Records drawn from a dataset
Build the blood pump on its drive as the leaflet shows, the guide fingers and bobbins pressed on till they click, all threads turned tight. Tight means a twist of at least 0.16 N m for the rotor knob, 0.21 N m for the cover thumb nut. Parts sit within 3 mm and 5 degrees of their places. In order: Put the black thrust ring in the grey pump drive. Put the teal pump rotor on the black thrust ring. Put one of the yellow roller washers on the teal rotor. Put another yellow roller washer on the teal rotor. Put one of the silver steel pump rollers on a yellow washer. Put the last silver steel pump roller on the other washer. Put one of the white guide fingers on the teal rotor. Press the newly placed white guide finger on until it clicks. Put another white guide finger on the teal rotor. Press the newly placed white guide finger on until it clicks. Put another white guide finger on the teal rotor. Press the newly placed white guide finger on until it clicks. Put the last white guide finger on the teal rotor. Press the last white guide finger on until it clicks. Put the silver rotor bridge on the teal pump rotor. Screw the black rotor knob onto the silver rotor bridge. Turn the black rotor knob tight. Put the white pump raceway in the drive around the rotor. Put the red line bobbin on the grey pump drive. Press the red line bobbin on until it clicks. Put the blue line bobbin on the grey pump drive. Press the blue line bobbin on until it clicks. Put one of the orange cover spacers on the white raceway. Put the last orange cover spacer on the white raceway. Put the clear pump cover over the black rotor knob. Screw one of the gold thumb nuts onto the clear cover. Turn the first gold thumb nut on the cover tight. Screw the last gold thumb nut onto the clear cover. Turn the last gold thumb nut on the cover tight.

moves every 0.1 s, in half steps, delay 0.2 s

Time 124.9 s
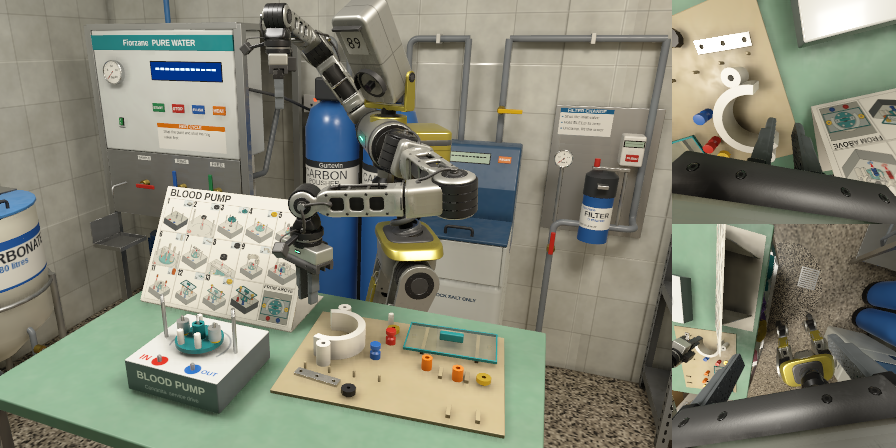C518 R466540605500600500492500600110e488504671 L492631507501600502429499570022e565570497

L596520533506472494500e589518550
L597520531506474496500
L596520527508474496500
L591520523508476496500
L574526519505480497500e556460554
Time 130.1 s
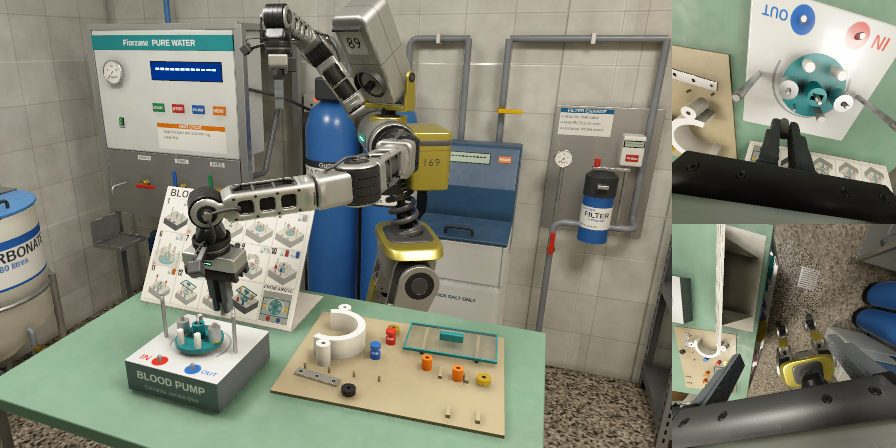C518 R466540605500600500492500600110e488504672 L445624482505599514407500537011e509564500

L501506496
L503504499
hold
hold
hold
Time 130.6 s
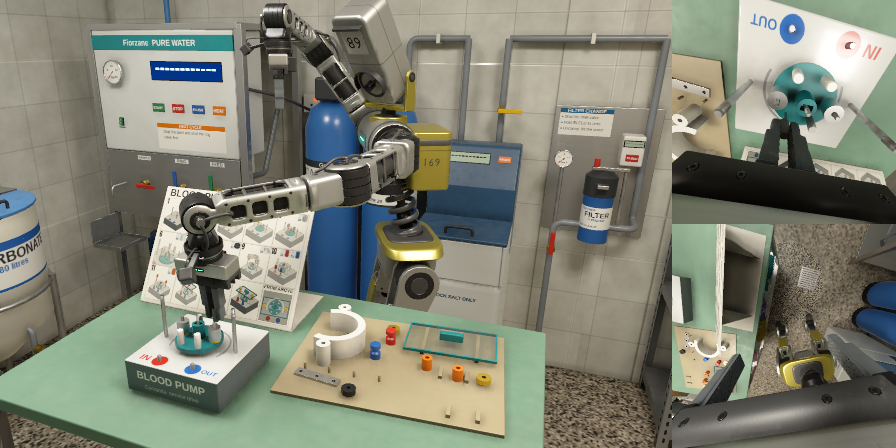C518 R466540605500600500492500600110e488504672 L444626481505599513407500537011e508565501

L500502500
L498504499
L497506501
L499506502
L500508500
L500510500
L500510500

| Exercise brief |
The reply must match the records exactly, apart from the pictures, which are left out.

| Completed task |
Build the blood pump on its drive as the leaflet shows, the guide fingers and bobbins pressed on till they click, all threads turned tight. Tight means a twist of at least 0.16 N m for the rotor knob, 0.21 N m for the cover thumb nut. Parts sit within 3 mm and 5 degrees of their places. In order: Put the black thrust ring in the grey pump drive. Put the teal pump rotor on the black thrust ring. Put one of the yellow roller washers on the teal rotor. Put another yellow roller washer on the teal rotor. Put one of the silver steel pump rollers on a yellow washer. Put the last silver steel pump roller on the other washer. Put one of the white guide fingers on the teal rotor. Press the newly placed white guide finger on until it clicks. Put another white guide finger on the teal rotor. Press the newly placed white guide finger on until it clicks. Put another white guide finger on the teal rotor. Press the newly placed white guide finger on until it clicks. Put the last white guide finger on the teal rotor. Press the last white guide finger on until it clicks. Put the silver rotor bridge on the teal pump rotor. Screw the black rotor knob onto the silver rotor bridge. Turn the black rotor knob tight. Put the white pump raceway in the drive around the rotor. Put the red line bobbin on the grey pump drive. Press the red line bobbin on until it clicks. Put the blue line bobbin on the grey pump drive. Press the blue line bobbin on until it clicks. Put one of the orange cover spacers on the white raceway. Put the last orange cover spacer on the white raceway. Put the clear pump cover over the black rotor knob. Screw one of the gold thumb nuts onto the clear cover. Turn the first gold thumb nut on the cover tight. Screw the last gold thumb nut onto the clear cover. Turn the last gold thumb nut on the cover tight.

moves every 0.1 s, in half steps, delay 0.2 s

Time 124.9 s
C518 R466540605500600500492500600110e488504671 L492631507501600502429499570022e565570497

L596520533506472494500e589518550
L597520531506474496500
L596520527508474496500
L591520523508476496500
L574526519505480497500e556460554
Time 130.1 s
C518 R466540605500600500492500600110e488504672 L445624482505599514407500537011e509564500

L501506496
L503504499
hold
hold
hold
Time 130.6 s
C518 R466540605500600500492500600110e488504672 L444626481505599513407500537011e508565501

L500502500
L498504499
L497506501
L499506502
L500508500
L500510500
L500510500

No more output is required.